Let’s run the query again:

SELECT COUNT(*)
FROM (
  SELECT
    CODE_HORSE,
    BYDATE,
    HORSENAME,
    FRISK,
    OWNERNAME
  FROM SP_SOME_STAT(58, '2.00,0', 2020, 2023)
);
                COUNT
=====================
                  240

Current memory = 554429808
Delta memory = 288
Max memory = 554462400
Elapsed time = 0.125 sec
Buffers = 32768
Reads = 0
Writes = 0
Fetches = 124165

Just in case, let’s check that the procedure plan has changed.

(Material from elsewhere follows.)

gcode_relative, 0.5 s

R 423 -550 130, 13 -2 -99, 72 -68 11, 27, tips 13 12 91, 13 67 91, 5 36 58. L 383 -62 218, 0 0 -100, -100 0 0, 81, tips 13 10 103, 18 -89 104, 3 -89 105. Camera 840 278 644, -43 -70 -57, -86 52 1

SELECT CS.MON$EXPLAINED_PLAN
FROM MON$COMPILED_STATEMENTS CS
WHERE CS.MON$OBJECT_NAME = 'SP_SOME_STAT'
ORDER BY CS.MON$COMPILED_STATEMENT_ID DESC
FETCH FIRST ROW ONLY;
==============================================================================
MON$EXPLAINED_PLAN:

Select Expression (line 38, column 5)
    -> Singularity Check
        -> Nested Loop Join (inner)
            -> First N Records
                -> Filter
                    -> Table "REGISTRATION" as "OWN R" Access By ID
                        -> Index "IDX_REG_HORSE_OWNER" Range Scan (lower bound: 3/3, upper bound: 2/3)
            -> Filter
                -> Table "FARM" Access By ID
                    -> Bitmap
                        -> Index "PK_FARM" Unique Scan
Select Expression (line 16, column 3)
    -> Nested Loop Join (inner)
        -> Filter
            -> Table "TRIAL" Access By ID
                -> Bitmap And
                    -> Bitmap
                        -> Index "IDX_TRIAL_BYYEAR" Range Scan (lower bound: 1/1, upper bound: 1/1)
                    -> Bitmap
                        -> Index "FK_TRIAL_TRIALTYPE" Range Scan (full match)
        -> Filter
            -> Table "TRIAL_LINE" as "TL" Access By ID
                -> Bitmap
                    -> Index "FK_TRIAL_LINE_TRIAL" Range Scan (full match)
        -> Filter
            -> Table "HORSE" as "H" Access By ID
                -> Bitmap
                    -> Index "PK_HORSE" Unique Scan
==============================================================================

Yes, the plan got better. Navigation by index IDX_REG_HORSE_OWNER is now used with Range Scan. If we compare the execution time, we get 0.134 seconds vs 0.125 seconds and 124992 vs 124165 fetches. The improvements are very minor. In principle, relative to the original version, our procedure has already become 19 times faster, so optimization can be completed.

1.16. Conclusion

In this article, you were introduced to a new tool - the PSQL profiler, which allows you to find bottlenecks in your SQL and PSQL code. Now it will be easier for you to find the reasons for slowness not only among top-level queries, but also in PSQL modules.

This concludes the review of the new features of Firebird 5.0. Migrate to Firebird 5.0 and get all the features described above.